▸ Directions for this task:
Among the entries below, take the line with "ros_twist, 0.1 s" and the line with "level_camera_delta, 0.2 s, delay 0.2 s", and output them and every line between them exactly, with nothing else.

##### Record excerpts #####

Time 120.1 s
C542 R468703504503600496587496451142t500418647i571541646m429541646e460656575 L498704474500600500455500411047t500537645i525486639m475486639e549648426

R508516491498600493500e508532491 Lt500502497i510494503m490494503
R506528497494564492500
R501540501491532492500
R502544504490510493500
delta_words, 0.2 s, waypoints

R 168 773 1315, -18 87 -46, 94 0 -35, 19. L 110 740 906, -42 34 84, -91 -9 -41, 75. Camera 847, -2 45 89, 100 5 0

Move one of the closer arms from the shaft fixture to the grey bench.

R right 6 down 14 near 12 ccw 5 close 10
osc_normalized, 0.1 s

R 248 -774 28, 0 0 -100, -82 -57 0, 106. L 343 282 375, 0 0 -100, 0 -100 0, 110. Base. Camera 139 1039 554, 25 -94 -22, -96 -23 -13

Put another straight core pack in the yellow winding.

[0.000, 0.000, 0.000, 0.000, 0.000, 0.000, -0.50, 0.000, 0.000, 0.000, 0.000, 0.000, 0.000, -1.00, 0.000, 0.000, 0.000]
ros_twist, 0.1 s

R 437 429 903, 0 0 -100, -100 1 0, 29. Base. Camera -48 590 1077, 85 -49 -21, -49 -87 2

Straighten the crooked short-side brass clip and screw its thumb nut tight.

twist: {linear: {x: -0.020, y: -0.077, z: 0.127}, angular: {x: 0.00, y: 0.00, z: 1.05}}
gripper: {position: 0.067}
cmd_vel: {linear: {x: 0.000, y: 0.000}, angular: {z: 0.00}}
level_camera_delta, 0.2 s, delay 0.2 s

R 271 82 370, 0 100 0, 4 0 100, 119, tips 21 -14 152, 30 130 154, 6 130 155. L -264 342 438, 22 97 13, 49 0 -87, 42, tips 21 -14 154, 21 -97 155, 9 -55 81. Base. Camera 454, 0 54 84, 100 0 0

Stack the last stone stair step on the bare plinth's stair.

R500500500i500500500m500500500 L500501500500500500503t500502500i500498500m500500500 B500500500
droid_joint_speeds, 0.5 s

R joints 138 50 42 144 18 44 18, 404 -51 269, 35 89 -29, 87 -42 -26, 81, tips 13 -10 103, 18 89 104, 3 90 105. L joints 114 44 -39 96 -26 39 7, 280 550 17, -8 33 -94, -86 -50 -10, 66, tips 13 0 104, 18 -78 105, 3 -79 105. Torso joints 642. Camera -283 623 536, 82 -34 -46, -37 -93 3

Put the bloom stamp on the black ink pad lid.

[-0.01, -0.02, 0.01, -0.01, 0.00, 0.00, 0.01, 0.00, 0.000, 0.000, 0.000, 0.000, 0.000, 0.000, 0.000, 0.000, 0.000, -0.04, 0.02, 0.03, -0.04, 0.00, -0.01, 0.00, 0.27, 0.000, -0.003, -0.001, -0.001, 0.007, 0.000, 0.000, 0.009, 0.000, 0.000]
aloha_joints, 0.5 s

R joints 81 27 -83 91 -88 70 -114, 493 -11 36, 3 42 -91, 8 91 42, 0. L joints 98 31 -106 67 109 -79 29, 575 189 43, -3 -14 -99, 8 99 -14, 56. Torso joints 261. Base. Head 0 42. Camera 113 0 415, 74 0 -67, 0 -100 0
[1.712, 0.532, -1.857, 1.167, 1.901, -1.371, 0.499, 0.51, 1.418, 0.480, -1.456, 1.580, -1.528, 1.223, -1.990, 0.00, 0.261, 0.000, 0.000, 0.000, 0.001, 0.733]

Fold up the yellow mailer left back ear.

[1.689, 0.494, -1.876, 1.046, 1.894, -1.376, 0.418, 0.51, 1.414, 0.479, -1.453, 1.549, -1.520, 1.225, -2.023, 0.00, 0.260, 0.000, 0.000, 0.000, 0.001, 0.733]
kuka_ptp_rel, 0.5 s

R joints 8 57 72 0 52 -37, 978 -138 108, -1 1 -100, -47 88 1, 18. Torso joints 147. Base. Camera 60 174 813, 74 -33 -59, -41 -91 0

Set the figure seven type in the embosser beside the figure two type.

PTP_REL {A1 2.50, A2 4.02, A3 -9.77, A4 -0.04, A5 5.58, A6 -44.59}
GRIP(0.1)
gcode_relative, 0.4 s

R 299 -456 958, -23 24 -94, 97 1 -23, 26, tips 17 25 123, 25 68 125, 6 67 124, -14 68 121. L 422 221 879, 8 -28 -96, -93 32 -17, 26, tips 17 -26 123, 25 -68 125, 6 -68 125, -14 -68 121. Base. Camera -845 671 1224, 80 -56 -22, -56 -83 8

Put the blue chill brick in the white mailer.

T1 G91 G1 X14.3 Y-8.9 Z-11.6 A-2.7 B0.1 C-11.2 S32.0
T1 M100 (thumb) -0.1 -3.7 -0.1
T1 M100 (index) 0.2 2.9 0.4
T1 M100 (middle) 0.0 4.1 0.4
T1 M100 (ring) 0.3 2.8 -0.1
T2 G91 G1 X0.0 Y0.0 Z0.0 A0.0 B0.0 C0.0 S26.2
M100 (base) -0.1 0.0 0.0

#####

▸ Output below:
ros_twist, 0.1 s

R 437 429 903, 0 0 -100, -100 1 0, 29. Base. Camera -48 590 1077, 85 -49 -21, -49 -87 2

Straighten the crooked short-side brass clip and screw its thumb nut tight.

twist: {linear: {x: -0.020, y: -0.077, z: 0.127}, angular: {x: 0.00, y: 0.00, z: 1.05}}
gripper: {position: 0.067}
cmd_vel: {linear: {x: 0.000, y: 0.000}, angular: {z: 0.00}}
level_camera_delta, 0.2 s, delay 0.2 s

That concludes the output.